Julian Assange is remanded in custody after appearing in a London court on an extradition warrant.
A London court has denied bail to Julian Assange, the founder of WikiLeaks, and ordered that he remain in custody for a week, after he was arrested on an extradition warrant.
The 39-year-old Australian, who handed himself into authorities in the British capital on Tuesday, is wanted in Sweden on allegations of sex crimes.
Howard Riddle, the presiding judge at the City of Westminster Magistrate's Court, refused bail for Assange on the grounds that there was a risk he would fail to surrender.
Gemma Lindfield, representing the Swedish authorities, had told the court Assange should not be granted bail because of his "nomadic" lifestyle, his Australian citizenship and reports that he intended to seek asylum in Switzerland.
"This is someone for whom, simply put, there is no condition, even the most stringent that would ensure he would surrender to the jurisdiction of this court," the Press Association quoted her as saying.
Assange was ordered to appear at the court for an extradition hearing on December 14.
A number of well known personalities including Jemima Khan, film director Ken Loach and veteran journalist John Pilger all offered to stand as surety for Assange.
In a statement, police said Assange was "accused by the Swedish authorities of one count of unlawful coercion, two counts of sexual molestation and one count of rape, all alleged to have been committed in August 2010".
Fears of manipulation
Mark Stephens, Assange's lawyer, said outside the court that his client was likely to appeal Tuesday's decision, saying they were entitled to take the case to a higher court.
"The British judicial system is robust enough to deal with this kind of thing and I'm sure that justice will out," he told reporters.
Earlier he told Al Jazeera that Sweden appeared to have been manipulated by the US, which has been angered by WikiLeaks' latest release of classified documents.
"The question is, are the Swedes being manipulated by a third party actor or is there any improper interference?" he said.
He added that the Swedish prosecutor had not told Assange what the nature of the allegations are or what the evidence against him is.
However, Marianne Ny, the Swedish director of prosecution, told Swedish media last week that Assange's lawyers had been given all the information that is appropriate to share at the current stage of the investigation.
Assange is accused of rape and sexual molestation in Sweden, and the case could lead to his extradition. He has denied the accusations, which Stephens, his attorney, said stem from a "dispute over consensual but unprotected sex".
According to media reports, Assange slept with two women during a visit to Sweden in August.

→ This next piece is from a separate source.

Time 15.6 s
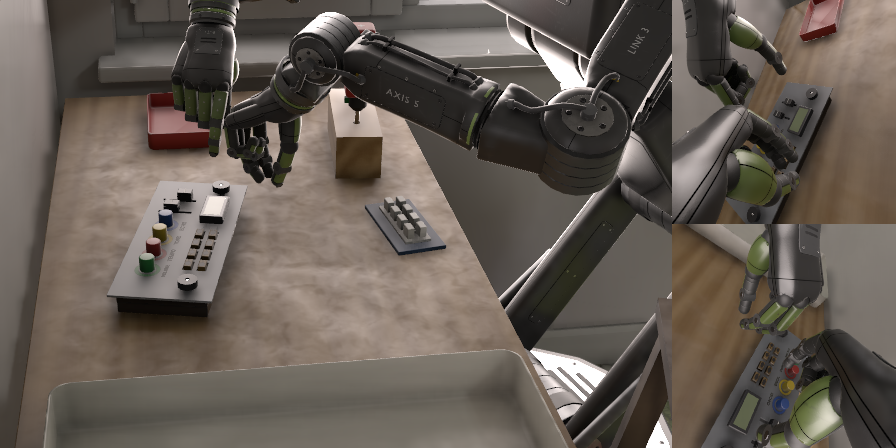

One of them has been quoted by a Swedish newspaper as saying that the sex was consensual to begin with, but ended with abuse.
In an interview with Aftonbladet, one of the women dismissed claims that the allegations had been orchestrated by the Pentagon.
Jennifer Robinson, Assange's London-based lawyer, said her client would likely resist being returned to Sweden for fear he could be turned over to the US where outrage is growing over the leak of documents.
"I think he will get a fair hearing here in Britain but I think...his prospects if he were ever to be returned to the US, which is a real threat, of a fair trial, is, in my view, nigh on impossible," she told Australian broadcaster the ABC.
'Grossly irresponsible'
On Tuesday, Julia Gillard, Australia's prime minister, said that posting the US diplomatic correspondence on the web was "grossly irresponsible" and that the publication would not have been possible "if there had not been an illegal act undertaken" in the United States.
Gillard had previously said that publishing the documents was an illegal act, without saying why.
She said police were still investigating whether Assange had broken any Australian laws.
In an opinion piece published in The Australian newspaper on Tuesday, Assange attacked Gillard, saying her government was trying to "shoot the messenger because it doesn't want the truth revealed".
"Has there been any response from the Australian government to the numerous public threats of violence against me and other WikiLeaks personnel?" he wrote.
"One might have thought an Australian prime ministe would be defending her citizens against such things, but there have only been wholly unsubstantiated claims of illegality".
WikiLeaks has been under intense international scrutiny over its disclosure of a mountain of classified US cables that have embarrassed Washington and other governments.
US officials have been putting pressure on WikiLeaks and those who help it, and is investigating whether Assange can be prosecuted under American espionage laws.
The pressure on WikiLeaks has increased as the Swiss authorities closed Assange's bank account,depriving him of a key fundraising tool.
WikiLeaks has struggled to stay online amid an increase in hacker attacks and resistance from world governments, receiving help from computer-savvy advocates who have set up hundreds of "mirrors", or carbon-copy websites around the world.
In what Assange described as a last-ditch deterrent, WikiLeaks has warned that it has distributed a heavily encrypted version of some of its most important documents and that the information could be instantly made public if the staff were arrested.